THE WINNER

Lo Russo, la vittoria dell'outsider

Per mesi è stato quasi l'unico a crederci, ora tutti lo applaudono. Una candidatura nata da lontano nello scetticismo del suo stesso partito e di buona parte della coalizione. Così il "secchione" del Politecnico è diventato sindaco di Torino

L’aria di disfatta ha iniziato a spirare sul quartier generale di Paolo Damilano già nelle prime ore di domenica, all’apertura dei seggi. La chiamata alle urne dell’imprenditore non ha sortito gli effetti desiderati, l’affluenza è stata addirittura inferiore a quella del primo turno (-6%) con picchi di astensione proprio in quelle che dovevano essere le roccaforti elettorali di Lega e Fratelli d’Italia. Un pessimo presagio. Alla fine sono stati 290.589 i votanti a Torino (pari al 42,13%), oltre 40mila in meno rispetto a due settimane fa. Nessuna inversione del trend e anche i rapporti di forza sono rimasti pressoché invariati, anzi l'alfiere del centrosinistra ha incrementato di quasi 30mila voti il suo consenso, riuscendo a riportare alle urne i suoi elettori e intercettando buona parte dei voti che erano andati al Movimento 5 stelle e alla coalizione rossa di Angelo D'Orsi.

Al comitato elettorale del primo cittadino eletto arrivano alla spicciolata i big del partito e della coalizione che lui con pazienza ha messo insieme. “Questa è la vittoria di chi ci ha creduto sin dall’inizio” commenta emozionato Mimmo Carretta, il segretario del Pd torinese che in primavera dovette resistere alle pressioni del partito romano e di quella parte del centrosinistra che voleva un’alleanza strutturale con il M5s sin dal primo turno.
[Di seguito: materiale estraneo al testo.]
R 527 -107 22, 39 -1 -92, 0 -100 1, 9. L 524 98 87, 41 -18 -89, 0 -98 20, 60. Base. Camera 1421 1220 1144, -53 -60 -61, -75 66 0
Enrico Letta spedì a Torino Francesco Boccia che, sondaggi alla mano, tentò l’ultima forzatura: “Ve ne assumete la responsabilità” furono le sue parole minacciose prima di tornare a mani vuote dalla sua missione. Così arrivarono le primarie e furono un flop: 11mila appena i votanti, scontati i tentativi di disarcionare Lo Russo, vittorioso per un pugno di voti su Francesco Tresso. Operazioni ardite, sfumate nel giro di 48 ore anche per l’assenza di alternative: chi provò a sondare Sergio Chiamparino per un suo eventuale clamoroso rientro si sentì dire che “le primarie hanno decretato un vincitore” e da quel momento l’ex sindaco olimpico diventa il gran consigliori di Lo Russo e suo principale sponsor.
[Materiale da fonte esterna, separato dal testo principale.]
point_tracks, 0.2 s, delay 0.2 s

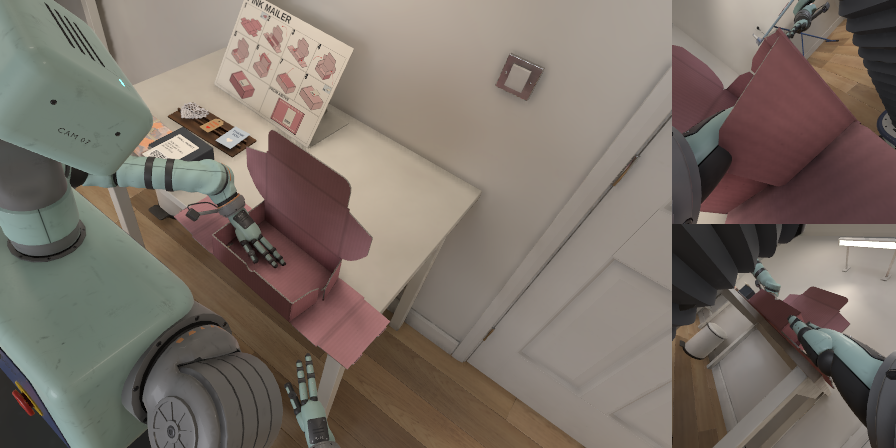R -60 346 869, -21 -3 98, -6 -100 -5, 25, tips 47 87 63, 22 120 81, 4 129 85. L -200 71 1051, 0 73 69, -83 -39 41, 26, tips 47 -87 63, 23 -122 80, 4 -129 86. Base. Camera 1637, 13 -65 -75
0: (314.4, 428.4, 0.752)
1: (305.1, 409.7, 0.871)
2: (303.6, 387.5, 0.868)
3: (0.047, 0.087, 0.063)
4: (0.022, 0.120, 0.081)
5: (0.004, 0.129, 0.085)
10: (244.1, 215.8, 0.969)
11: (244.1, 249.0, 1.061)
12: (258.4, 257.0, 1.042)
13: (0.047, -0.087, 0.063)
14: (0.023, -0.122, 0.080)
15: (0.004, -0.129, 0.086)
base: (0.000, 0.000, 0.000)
La coalizione obtorto collo si ricompatta. Il primo a riconoscere la sconfitta e a mettersi a disposizione è proprio Tresso. Oltre a Pd e alla lista civica di Mario Giaccone, pure Sinistra ecologista di Marco Grimaldi (tra i più scettici sul nome di Lo Russo) e la sinistra dem capitanata da Anna Rossomando si adeguano. Anche le ultime bizze di Mimmo Portas (Moderati) finiscono derubricate a fatto residuale. Mentre gli italiani ritirano sdraio e ombrelloni, il professore tira fuori la sua sediolina e inizia a girare Torino, costruendo una vittoria sulla quale erano in pochi a credere.  

“Erano tanti anni che il centrosinistra non era così unito” rivendica Lo Russo nelle prime dichiarazioni da sindaco eletto dopo aver dedicato la sua vittoria a quello che definisce un secondo padre, cioè don Aldo Rabino. Sette giorni per comporre la nuova giunta: annuncerà lunedì 25 la sua squadra, il vicesindaco sarà una donna e la maggioranza degli assessori sarà di genere femminile. Auspica un “clima di collaborazione tra maggioranza e minoranze”.  Nel momento più importante ringrazia tutto il suo staff, a partire dal portavoce Ivan Notarangelo e chiama sul palco, assieme a lui, gli uomini chiave della sua campagna: Valentina Campana e Daniele Valle.